Recently I took some time to travel back to Michigan to take care of some of our biological samples. As you may have heard we have updated how we handle DNA extractions from hyena blood. Originally we utilized an extraction method that I described in a prior post that required us to do extractions out in the open, and can be a bit stressful prior to shipping them home. Now we use tubes that either stabilize all the cells (DNA tubes) or shred all the blood cells in the tube and stabilize the nucleotides from white blood cells (RNA tube) for storage and transport back to the US. However, we still need to do the extraction process back in the US, but thankfully in a much more controlled environment. Once the samples reach the US with Kay they get stored in huge freezers, and logged into our frozen tissue database.
From these freezers, grad students and collaborators will pull their samples for a variety of projects, from fecal hormone analysis to RNA expression measures. In my case I am pulling our new samples to complete the DNA, as well as RNA extractions. I typically transport my samples down to the MSU genomics core, or to a lab space we are allowed to use thanks to a project collaborator Dr. Barbara Lundrigan.
|My lab space, that I am able to use thanks to Dr. Lundrigan|
|Photo thanks to the MSU Genomics core website:|
After thoroughly sterilizing the lab equipment and benches (it had been long enough since I had been in the lab that I bleached the bench, and wiped everything with 70% ethanol) we were able to start the extraction process. What followed, at least for the DNA extraction, was a series of what is best called washing the samples. After we defrost the sample from the field we dump the liquid into a big tube of “buffer", the first of which shreds red blood cells, and then spinning the tubes containing the samples in a very large centrifuge.

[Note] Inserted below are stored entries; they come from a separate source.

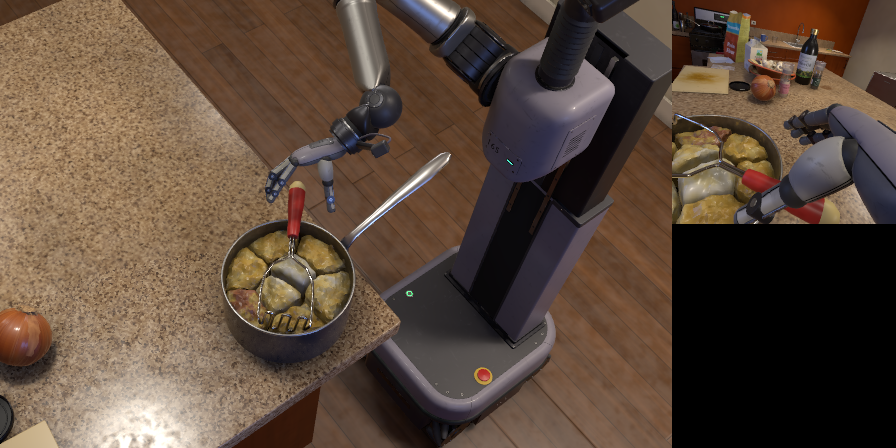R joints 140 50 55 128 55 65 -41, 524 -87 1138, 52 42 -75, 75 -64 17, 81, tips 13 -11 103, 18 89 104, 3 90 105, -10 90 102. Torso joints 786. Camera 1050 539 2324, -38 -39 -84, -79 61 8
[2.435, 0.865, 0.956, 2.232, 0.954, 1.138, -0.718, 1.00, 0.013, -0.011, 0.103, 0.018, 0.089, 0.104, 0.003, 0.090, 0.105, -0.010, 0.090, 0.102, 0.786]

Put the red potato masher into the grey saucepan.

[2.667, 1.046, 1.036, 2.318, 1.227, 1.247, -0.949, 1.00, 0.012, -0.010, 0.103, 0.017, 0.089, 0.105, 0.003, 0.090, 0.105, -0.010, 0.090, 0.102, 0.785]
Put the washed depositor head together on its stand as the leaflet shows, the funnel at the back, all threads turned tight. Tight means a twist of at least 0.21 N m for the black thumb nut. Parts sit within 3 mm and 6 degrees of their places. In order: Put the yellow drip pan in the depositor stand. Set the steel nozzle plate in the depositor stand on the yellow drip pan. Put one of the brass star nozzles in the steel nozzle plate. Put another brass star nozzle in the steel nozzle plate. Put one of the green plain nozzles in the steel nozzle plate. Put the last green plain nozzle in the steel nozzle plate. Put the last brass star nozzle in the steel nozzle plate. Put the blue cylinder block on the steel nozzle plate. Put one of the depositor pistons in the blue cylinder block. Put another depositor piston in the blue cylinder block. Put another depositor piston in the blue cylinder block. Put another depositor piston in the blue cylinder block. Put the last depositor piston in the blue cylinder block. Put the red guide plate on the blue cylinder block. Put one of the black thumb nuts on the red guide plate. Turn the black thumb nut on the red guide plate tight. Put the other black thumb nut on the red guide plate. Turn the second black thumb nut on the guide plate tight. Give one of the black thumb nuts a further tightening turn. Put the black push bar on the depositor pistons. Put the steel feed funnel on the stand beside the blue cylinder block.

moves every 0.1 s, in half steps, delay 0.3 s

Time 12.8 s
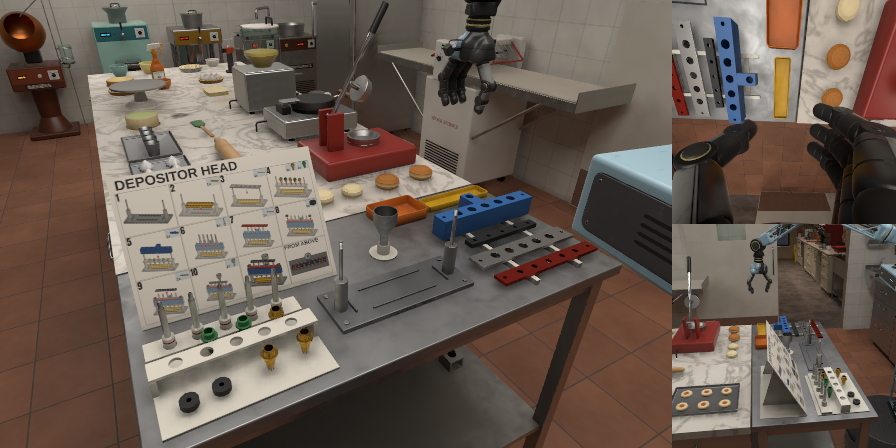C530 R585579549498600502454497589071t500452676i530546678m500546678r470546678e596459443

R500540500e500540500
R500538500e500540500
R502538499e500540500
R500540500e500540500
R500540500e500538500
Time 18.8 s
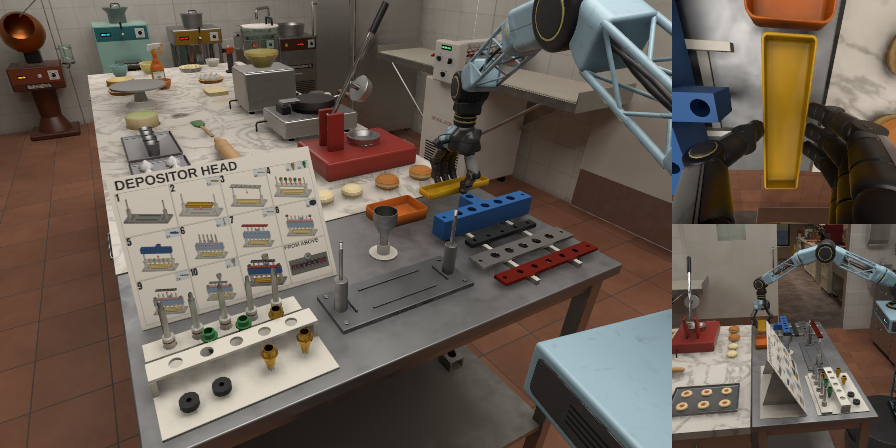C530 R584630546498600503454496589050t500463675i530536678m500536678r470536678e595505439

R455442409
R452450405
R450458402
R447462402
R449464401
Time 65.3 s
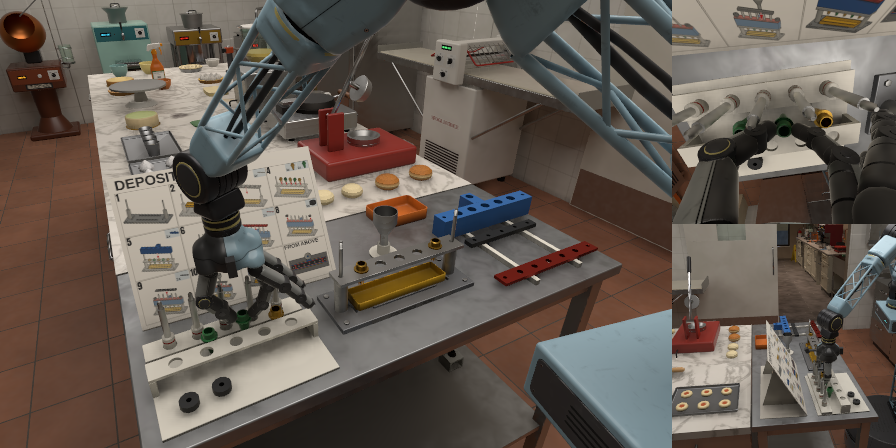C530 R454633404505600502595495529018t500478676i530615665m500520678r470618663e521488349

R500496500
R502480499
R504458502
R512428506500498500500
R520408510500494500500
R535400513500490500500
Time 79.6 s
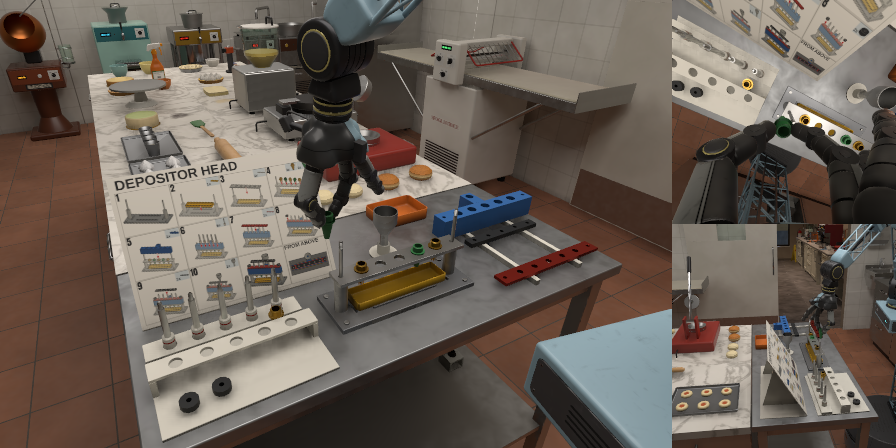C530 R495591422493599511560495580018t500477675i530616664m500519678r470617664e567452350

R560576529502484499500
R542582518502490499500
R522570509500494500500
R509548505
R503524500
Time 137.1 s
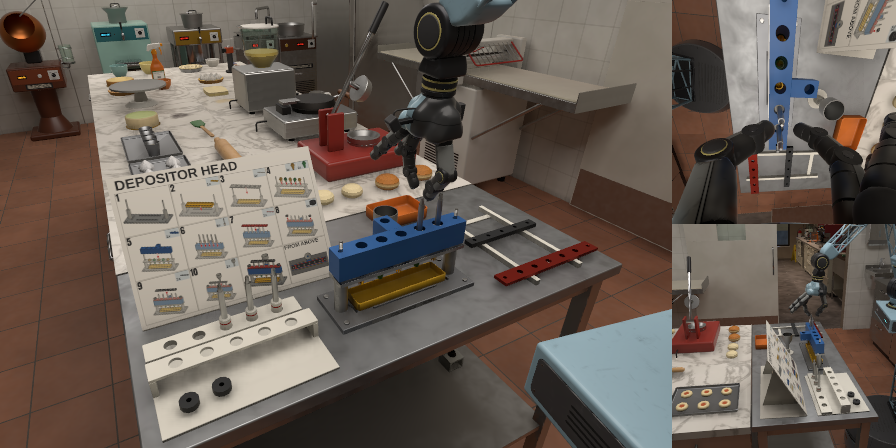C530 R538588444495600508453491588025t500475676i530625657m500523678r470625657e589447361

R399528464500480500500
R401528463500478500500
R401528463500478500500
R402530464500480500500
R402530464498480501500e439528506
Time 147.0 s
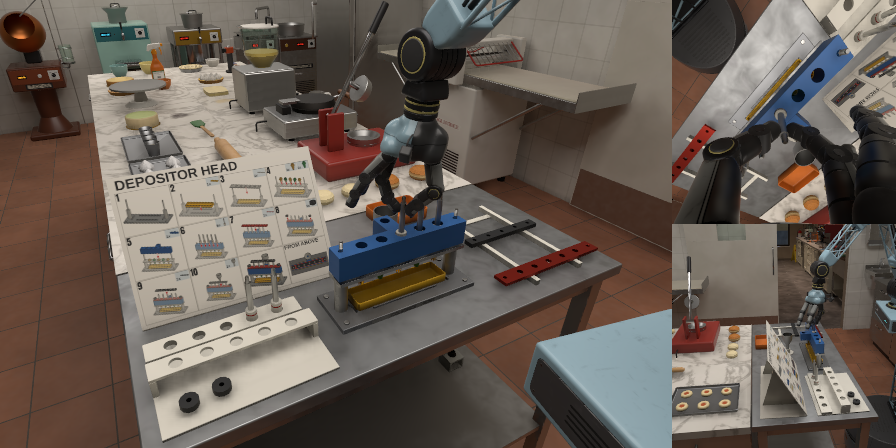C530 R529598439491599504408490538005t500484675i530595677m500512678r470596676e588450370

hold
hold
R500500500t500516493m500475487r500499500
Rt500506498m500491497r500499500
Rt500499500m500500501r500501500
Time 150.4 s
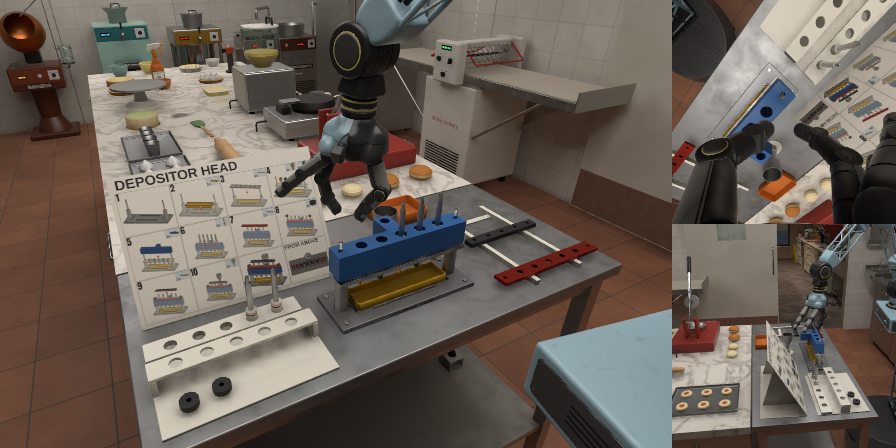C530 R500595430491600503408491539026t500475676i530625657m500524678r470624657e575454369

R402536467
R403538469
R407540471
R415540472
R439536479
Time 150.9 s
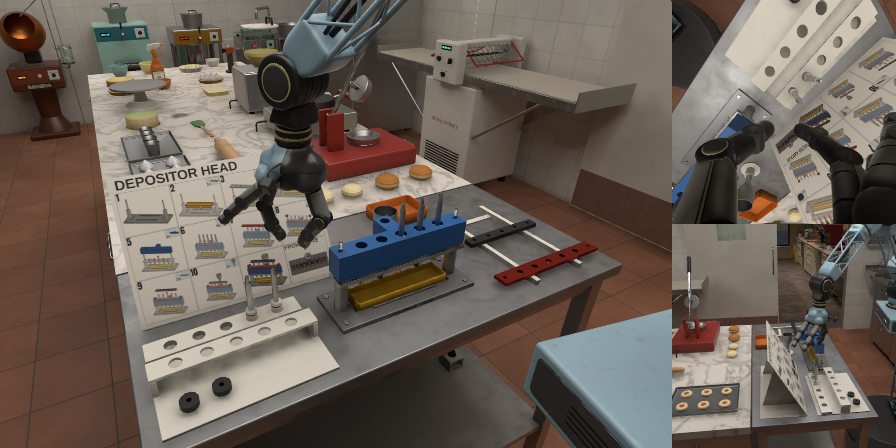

This leaves us a “pellet" of white blood cells, which is where the nucleotides are found (red blood cells don’t have a cell nucleus, which is where DNA is stored). This pellet is then washed with another buffer that shreds the remaining white blood cell walls, and the tube gets spun again to make a DNA pellet. Following this is a series of washes, and incubations, to ensure that any leftover proteins or contaminants are removed from the samples, leaving us with pure DNA. The RNA extraction is similar, except that the cells for these samples get shredded in tube used in the field, and back in the lab the nucleotides are spun out in the first round. However, there are many more cleaning steps involved for RNA extractions, including cooking the sample with enzymes that digest anything other than RNA. Following this we can check the quality of the samples on a variety of different pieces of equipment to determine how concentrated the samples are, and how pure they are. I prefer to use the NANO-drop in a lab down the hall from my lab space, and the Bioanalyzer in MSU’s genomics core.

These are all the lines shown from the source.